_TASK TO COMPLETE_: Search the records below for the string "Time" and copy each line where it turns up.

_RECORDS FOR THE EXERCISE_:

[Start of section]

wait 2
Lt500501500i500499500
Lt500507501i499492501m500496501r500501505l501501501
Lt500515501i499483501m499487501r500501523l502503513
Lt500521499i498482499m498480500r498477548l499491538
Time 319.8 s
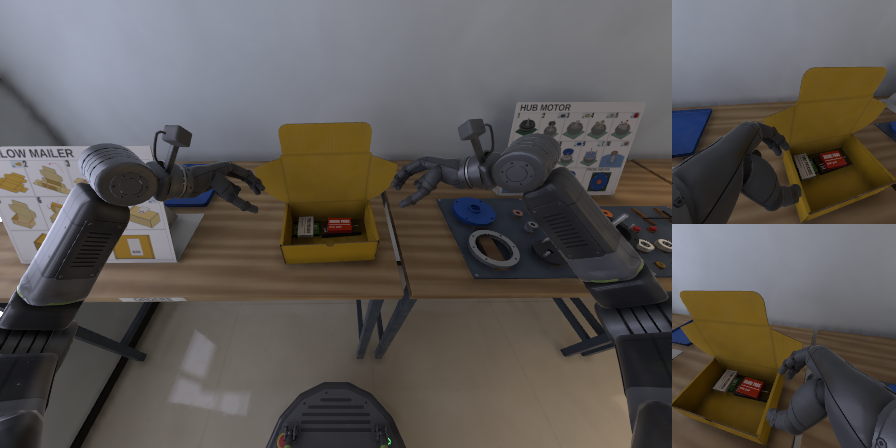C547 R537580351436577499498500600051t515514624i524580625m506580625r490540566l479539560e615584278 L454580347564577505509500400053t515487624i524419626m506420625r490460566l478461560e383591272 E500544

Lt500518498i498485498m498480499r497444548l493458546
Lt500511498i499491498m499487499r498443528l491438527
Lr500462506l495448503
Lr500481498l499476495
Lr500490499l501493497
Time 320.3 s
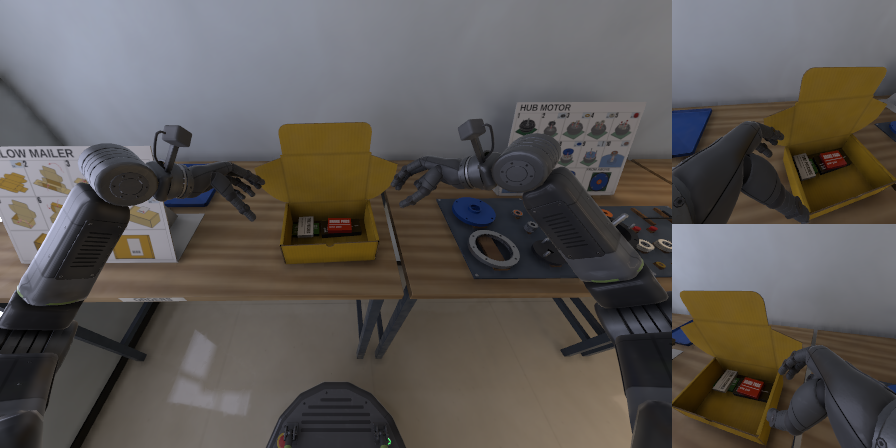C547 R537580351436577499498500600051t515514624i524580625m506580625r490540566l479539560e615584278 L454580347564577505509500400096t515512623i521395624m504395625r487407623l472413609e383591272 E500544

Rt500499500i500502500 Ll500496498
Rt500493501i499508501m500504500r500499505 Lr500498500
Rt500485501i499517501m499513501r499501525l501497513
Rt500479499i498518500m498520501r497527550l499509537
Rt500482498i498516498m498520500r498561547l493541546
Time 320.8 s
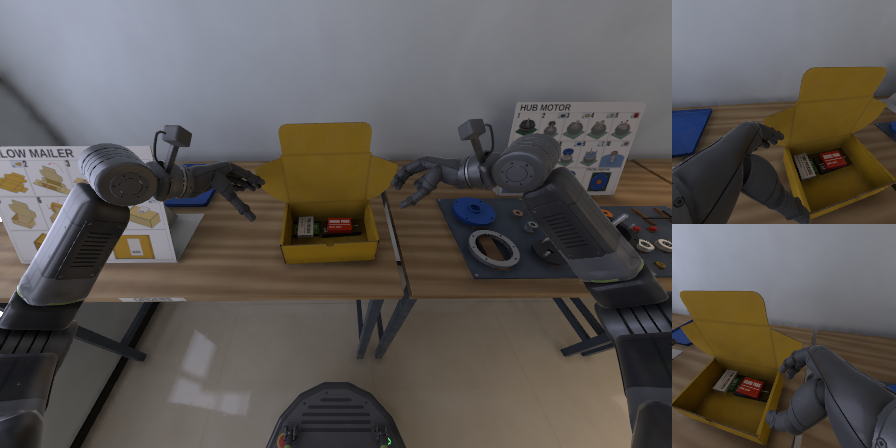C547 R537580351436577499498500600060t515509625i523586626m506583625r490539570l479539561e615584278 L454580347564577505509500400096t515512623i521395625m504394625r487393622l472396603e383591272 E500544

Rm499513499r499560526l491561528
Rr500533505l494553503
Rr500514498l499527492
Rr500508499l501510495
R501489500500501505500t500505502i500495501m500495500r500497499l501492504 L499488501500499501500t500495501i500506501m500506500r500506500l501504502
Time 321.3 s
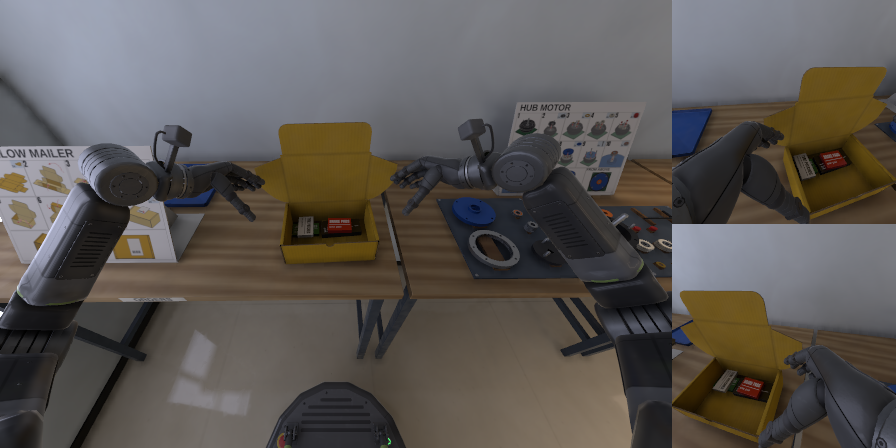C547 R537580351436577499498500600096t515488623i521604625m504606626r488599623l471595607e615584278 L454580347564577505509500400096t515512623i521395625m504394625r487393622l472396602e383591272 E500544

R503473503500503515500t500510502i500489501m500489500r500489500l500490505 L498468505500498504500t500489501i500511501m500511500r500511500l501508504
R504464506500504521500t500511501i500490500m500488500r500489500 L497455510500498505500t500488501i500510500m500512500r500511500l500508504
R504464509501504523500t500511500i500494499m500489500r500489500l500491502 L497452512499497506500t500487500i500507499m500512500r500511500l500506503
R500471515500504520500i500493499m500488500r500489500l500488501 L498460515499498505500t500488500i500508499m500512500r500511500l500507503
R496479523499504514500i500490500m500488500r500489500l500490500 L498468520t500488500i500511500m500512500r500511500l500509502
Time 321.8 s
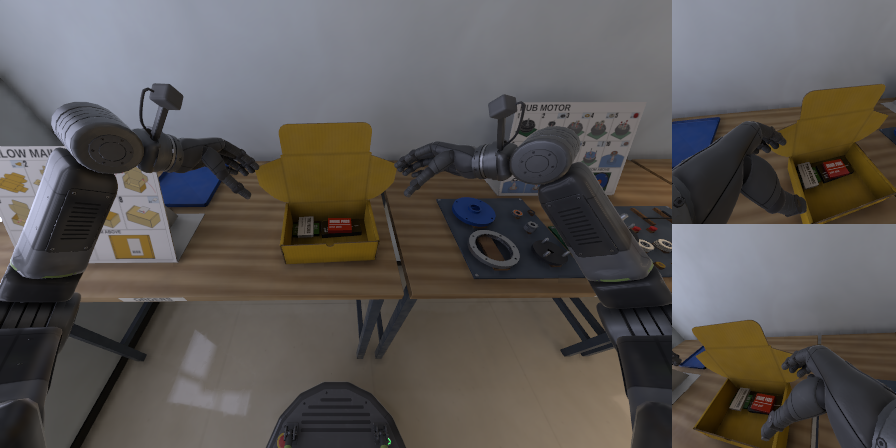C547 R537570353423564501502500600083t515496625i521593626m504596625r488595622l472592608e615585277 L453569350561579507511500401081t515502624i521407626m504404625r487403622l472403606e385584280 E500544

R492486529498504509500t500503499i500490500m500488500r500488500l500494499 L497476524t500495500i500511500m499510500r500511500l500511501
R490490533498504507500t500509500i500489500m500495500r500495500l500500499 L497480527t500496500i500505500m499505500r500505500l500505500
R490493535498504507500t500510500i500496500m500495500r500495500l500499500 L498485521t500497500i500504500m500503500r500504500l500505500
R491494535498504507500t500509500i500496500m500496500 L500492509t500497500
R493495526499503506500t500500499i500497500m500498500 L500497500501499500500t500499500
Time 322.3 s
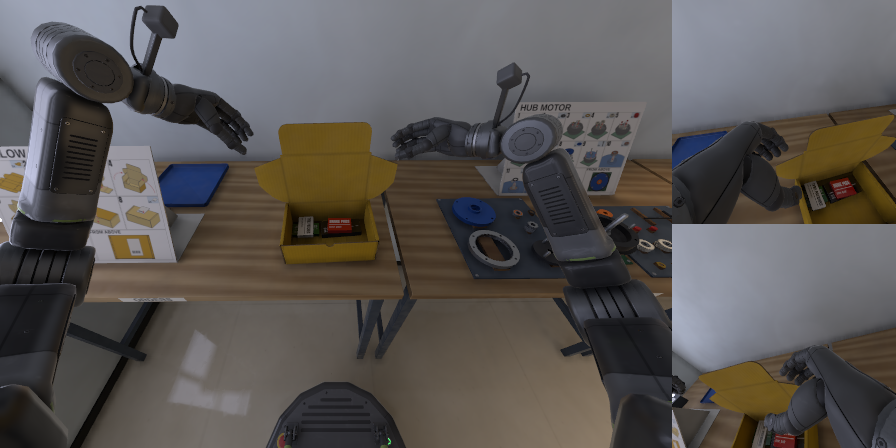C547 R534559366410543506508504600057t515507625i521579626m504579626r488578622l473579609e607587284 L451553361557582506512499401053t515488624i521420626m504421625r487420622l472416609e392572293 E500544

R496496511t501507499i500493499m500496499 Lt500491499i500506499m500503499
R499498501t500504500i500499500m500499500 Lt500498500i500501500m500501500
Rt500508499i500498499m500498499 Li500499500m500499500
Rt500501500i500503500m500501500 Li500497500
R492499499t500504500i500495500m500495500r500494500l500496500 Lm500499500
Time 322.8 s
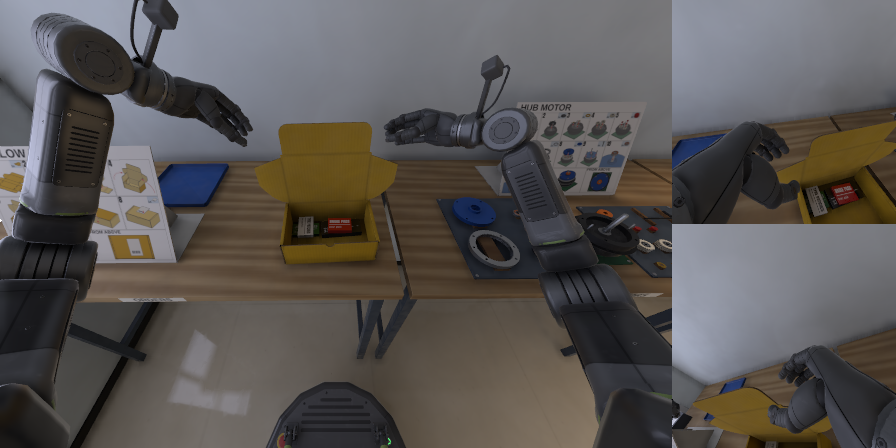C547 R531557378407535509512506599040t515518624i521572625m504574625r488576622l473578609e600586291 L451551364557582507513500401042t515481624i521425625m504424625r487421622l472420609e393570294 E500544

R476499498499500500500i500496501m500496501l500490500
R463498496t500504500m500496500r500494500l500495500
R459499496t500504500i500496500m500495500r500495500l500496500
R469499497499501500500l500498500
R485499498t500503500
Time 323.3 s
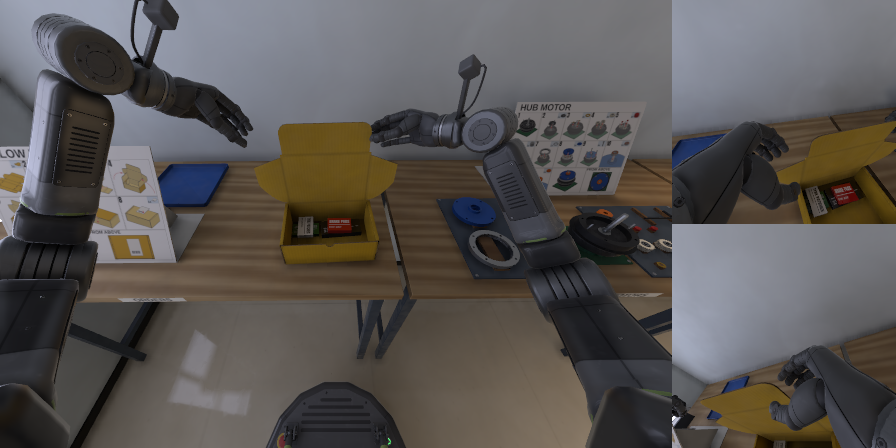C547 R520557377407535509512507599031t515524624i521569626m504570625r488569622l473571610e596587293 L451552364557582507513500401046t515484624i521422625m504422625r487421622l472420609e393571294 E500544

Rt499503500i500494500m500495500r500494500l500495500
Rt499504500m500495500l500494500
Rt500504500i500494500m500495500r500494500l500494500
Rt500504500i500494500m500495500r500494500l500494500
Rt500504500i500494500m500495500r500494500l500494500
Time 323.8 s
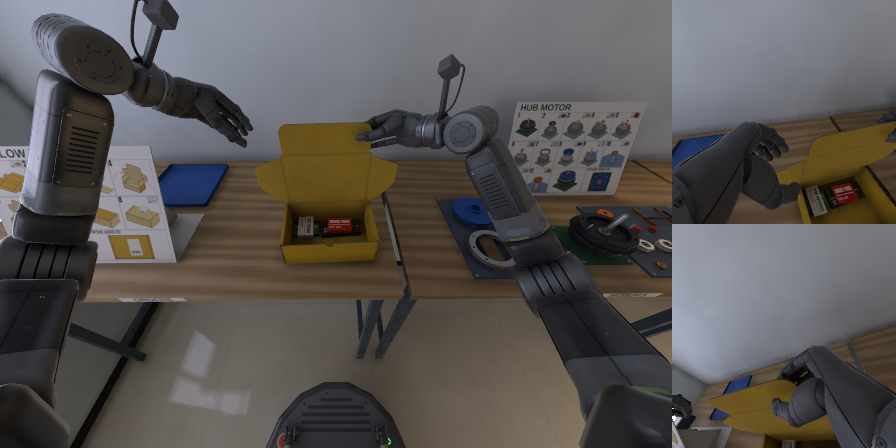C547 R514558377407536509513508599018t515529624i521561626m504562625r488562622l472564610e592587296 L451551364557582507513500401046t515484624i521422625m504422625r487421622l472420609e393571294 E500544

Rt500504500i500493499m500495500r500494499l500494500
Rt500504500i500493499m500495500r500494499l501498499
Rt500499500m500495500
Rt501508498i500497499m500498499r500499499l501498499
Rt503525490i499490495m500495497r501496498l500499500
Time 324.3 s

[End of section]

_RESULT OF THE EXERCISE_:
Time 319.8 s
Time 320.3 s
Time 320.8 s
Time 321.3 s
Time 321.8 s
Time 322.3 s
Time 322.8 s
Time 323.3 s
Time 323.8 s
Time 324.3 s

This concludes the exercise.